Search is better than browsing in a lot of ways, but it also has some limitations. The good thing is that since you can enter whatever keywords you want, you always find content that is relevant to your interests. The problem is that you can't search for things that you don't already know about, so search isn't a very good way to discover content about new topics. Maybe there's a political issue that you would find interesting, but if you don't know to search for it, you'll never learn about that topic from Google.

So that's where the world is right now. You can use Google or Bing to search for information that you already know about, or you can go to a news site or social bookmarking site to learn about totally new topics. Browsing and search are two totally different processes, each with strengths and weaknesses. I think that Google Instant has the potential to change that over time.
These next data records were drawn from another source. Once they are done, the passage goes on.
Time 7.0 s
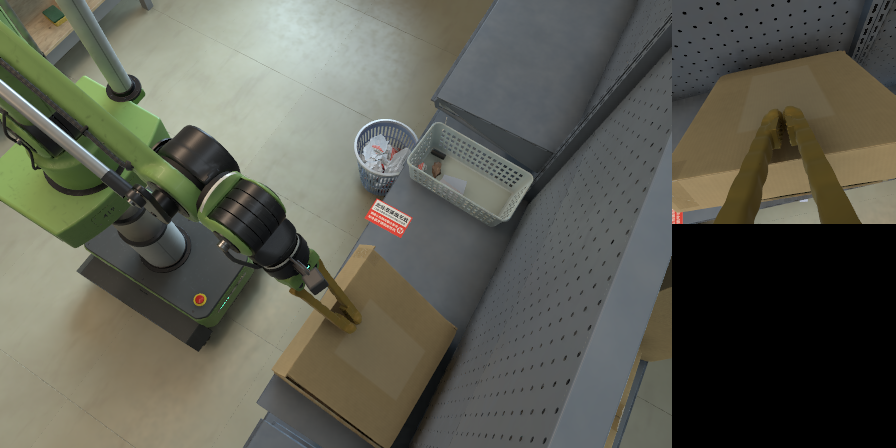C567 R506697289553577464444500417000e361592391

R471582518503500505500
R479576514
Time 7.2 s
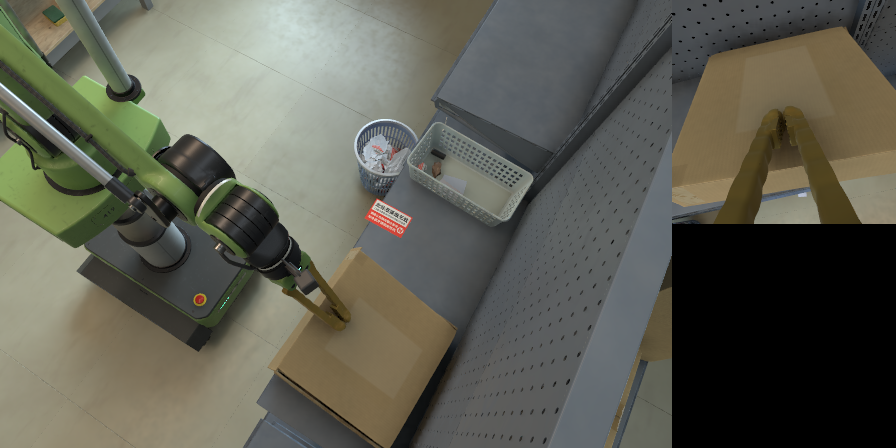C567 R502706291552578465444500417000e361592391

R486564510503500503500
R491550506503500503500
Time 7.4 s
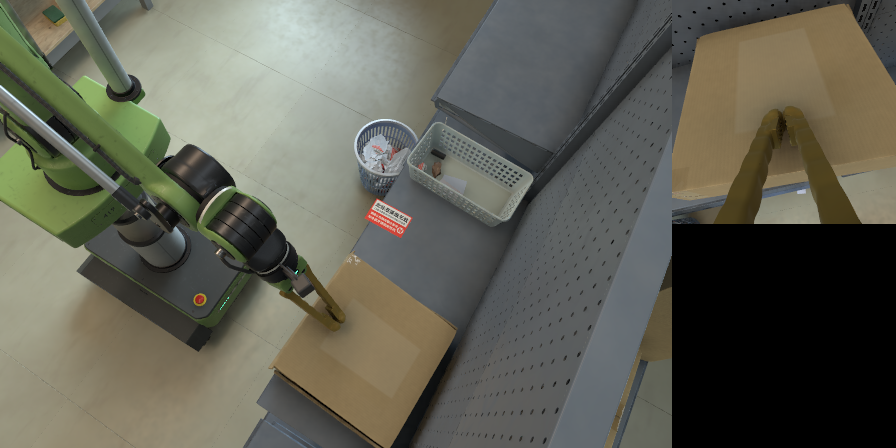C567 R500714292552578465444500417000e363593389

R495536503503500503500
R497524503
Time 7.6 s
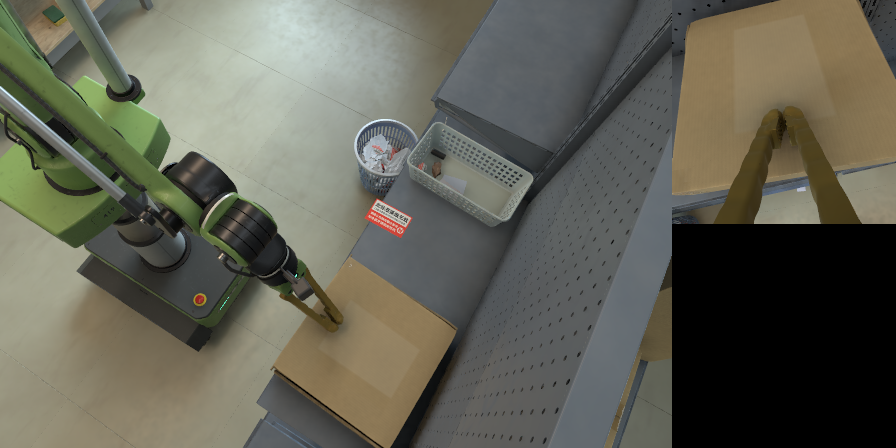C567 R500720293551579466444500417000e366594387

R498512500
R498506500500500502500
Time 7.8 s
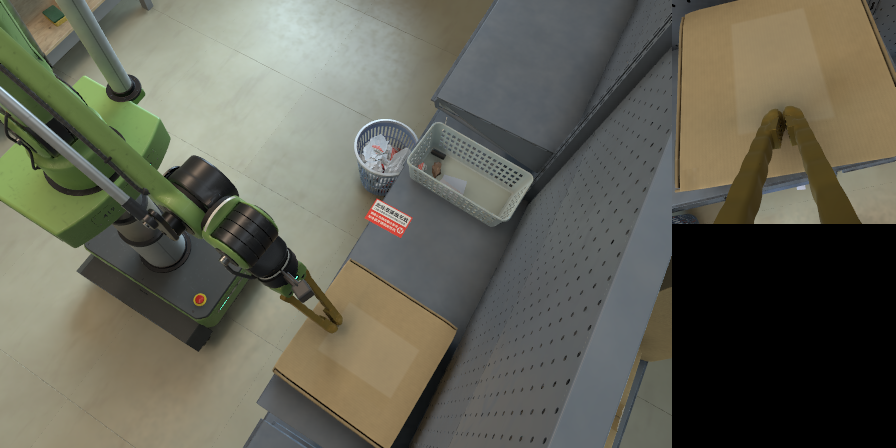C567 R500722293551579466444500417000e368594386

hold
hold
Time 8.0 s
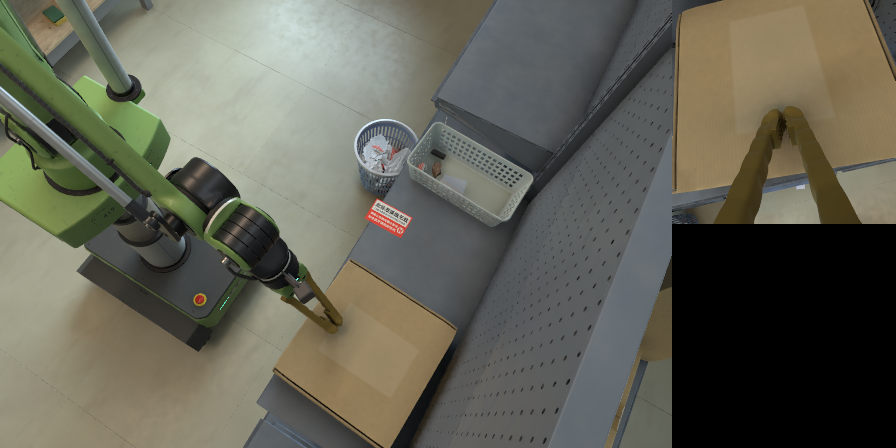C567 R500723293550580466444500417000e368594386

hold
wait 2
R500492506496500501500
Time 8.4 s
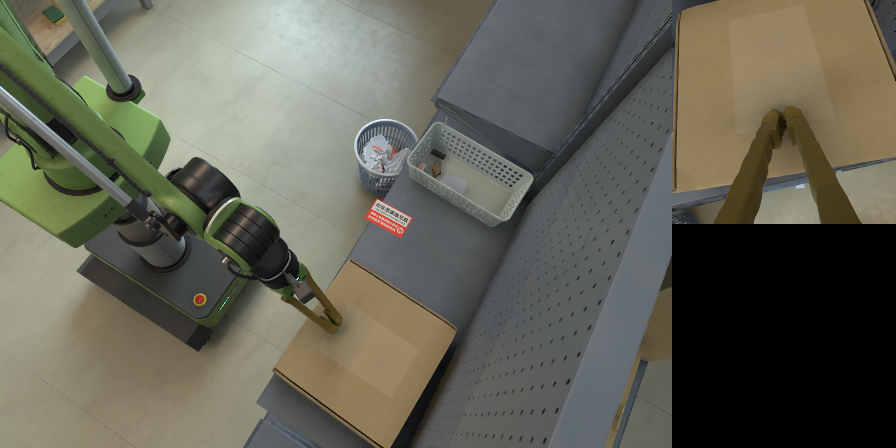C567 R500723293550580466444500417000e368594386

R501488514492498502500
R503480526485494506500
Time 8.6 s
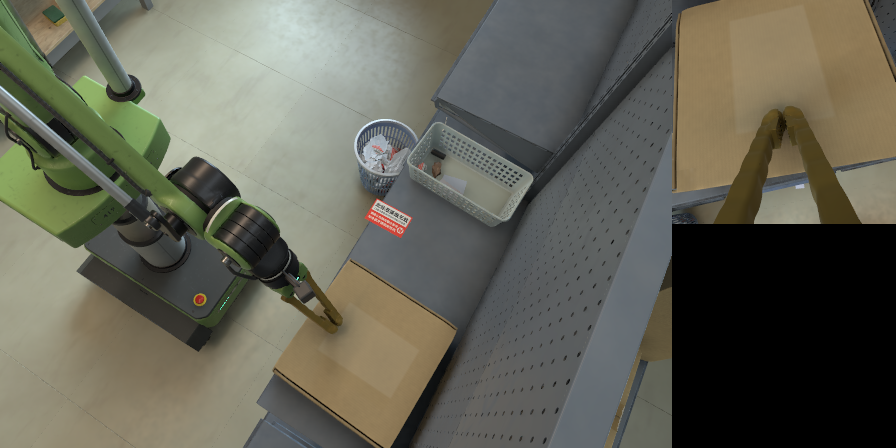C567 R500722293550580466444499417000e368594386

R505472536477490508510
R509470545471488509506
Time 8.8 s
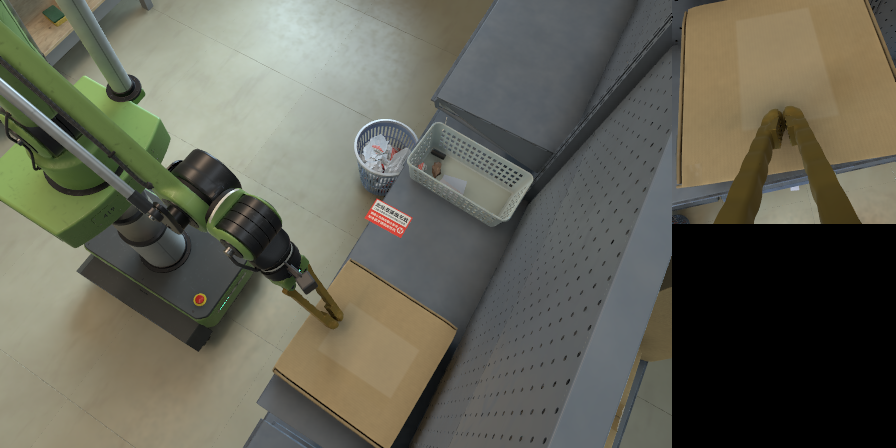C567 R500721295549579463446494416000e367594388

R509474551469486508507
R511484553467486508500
Google Instant is all about predicting your search terms. You start your search, and Google immediately shows you results that might be what you're looking for along with other search terms that seem related. This means that every time you do a search, you'll almost certainly end up seeing suggestions for popular topics that you weren't actually searching for. And since you can easily scroll through the suggested topics, you end up being exposed to a much broader spectrum of content than you were with traditional search. What would have been one simple search query can now turn into hours of new discovery. All of a sudden, search and browsing seem to be merging together.

Does Google Instant make browsing-focused websites obsolete? Not at all. Instant is still miles away from truly combining search and browsing, but it's a step in the right direction. Now imagine if Google can incorporate social bookmarking, trending news, and even editorial suggestions into their suggested topics. Online search is still in its infancy, and I can't wait to see what's next.

Note: I realize that search engines have had suggested search terms pop up as you type your query for at least a year or two. That's similar to what Google Instant does, but the suggestions seem much more accessible now. This is more of a UI distinction than a technical one.